The end of the summer holidays is fast approaching, have we seen the final acts of youth services as clubs and activities struggle to continue.


Youngsters in King’s Lynn park, Norfolk. Across the county around 300 youth projects have closed, as well as council-run youth centres. Photograph: David Sillitoe for the Guardian

Much has been heard of the issues in inner city areas and indeed problems are large and significant. But it was interesting to see in the Society Guardian, Wednesday 24 August 2011 a whole page spread on the cuts to youth services in Norfolk, focusing on the town of King’s Lynn.There are many towns like King’s Lynn across the country and to quote Canon Bill Hurdman, whilst ministering in King’s Lynn,

It has all the problems of an inner city area without any of the buzz”

A group of young people are interviewed outside the supermarket, where they have already been banned from gathering in groups of more than two.

The youth centre at Providence St has been closed, not the most inspiring of places, but at least was a place they young people could go, talk to their mates, have some fun and maybe learn at the same time.

This loss is being replicated across the country. What effect will this have? More importantly how will the morale and aspirations of young people find a place in all our towns.

Sue Martin

SmithMartin Partnership LLP, developing community projects.

Charities, Community Groups
and where to from here…



Charities face closures as local authorities slash funding, making the delivery of community projects somewhere between hard and impossible.

Acevo (the Association of Chief Executives of Voluntary Organisations) had already shown that the sector will lose £750 million this year if central and local government passed on cuts proportionately.’ Guardian Tuesday 2nd August 2011.
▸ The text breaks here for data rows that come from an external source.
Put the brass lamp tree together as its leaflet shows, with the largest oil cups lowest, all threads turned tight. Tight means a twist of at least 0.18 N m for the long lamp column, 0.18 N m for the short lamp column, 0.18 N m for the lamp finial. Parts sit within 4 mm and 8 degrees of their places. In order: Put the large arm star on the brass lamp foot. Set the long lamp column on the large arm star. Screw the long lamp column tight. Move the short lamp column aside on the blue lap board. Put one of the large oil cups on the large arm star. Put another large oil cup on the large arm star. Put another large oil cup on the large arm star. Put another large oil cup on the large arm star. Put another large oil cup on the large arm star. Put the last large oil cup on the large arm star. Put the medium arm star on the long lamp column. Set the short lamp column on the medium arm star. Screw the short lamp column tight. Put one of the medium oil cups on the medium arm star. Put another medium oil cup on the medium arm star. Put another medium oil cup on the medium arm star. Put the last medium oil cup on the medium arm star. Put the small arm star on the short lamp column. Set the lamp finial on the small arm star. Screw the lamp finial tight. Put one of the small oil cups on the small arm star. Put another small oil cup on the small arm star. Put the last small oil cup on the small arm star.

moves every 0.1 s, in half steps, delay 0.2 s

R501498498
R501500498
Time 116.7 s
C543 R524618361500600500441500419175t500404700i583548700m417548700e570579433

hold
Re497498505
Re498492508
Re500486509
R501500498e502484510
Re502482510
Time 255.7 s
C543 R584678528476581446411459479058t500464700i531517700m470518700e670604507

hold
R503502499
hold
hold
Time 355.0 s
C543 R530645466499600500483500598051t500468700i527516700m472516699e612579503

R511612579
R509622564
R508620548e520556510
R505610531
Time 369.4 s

Research from False Economy shows that more than 2000 charities face cuts. Zoe Williams in the Guardian, Thurs 4th August 2011 says that ‘…philanthrocapitalism often looks a lot more like capitalism than it does philanthropy.’

Our partnership work is very much at the ground level; working with people in communities, the centres, the staff, the volunteers and children and families. There’s a lot of resilience and a feeling that although funding and support from the last few good years is coming to an end it doesn’t have to signify a finality to all the good work and the spirit of the community.

The problems have not gone away, they are now papered over or simply removed from the political agenda.

But community development is more than just provision of economic funding; social wealth, creative wealth and spirit of support remain.

There are ways through hard times, social enterprise being one, allowing you to be in charge of your own destiny and economic sustainability is a very powerful opportunity for good.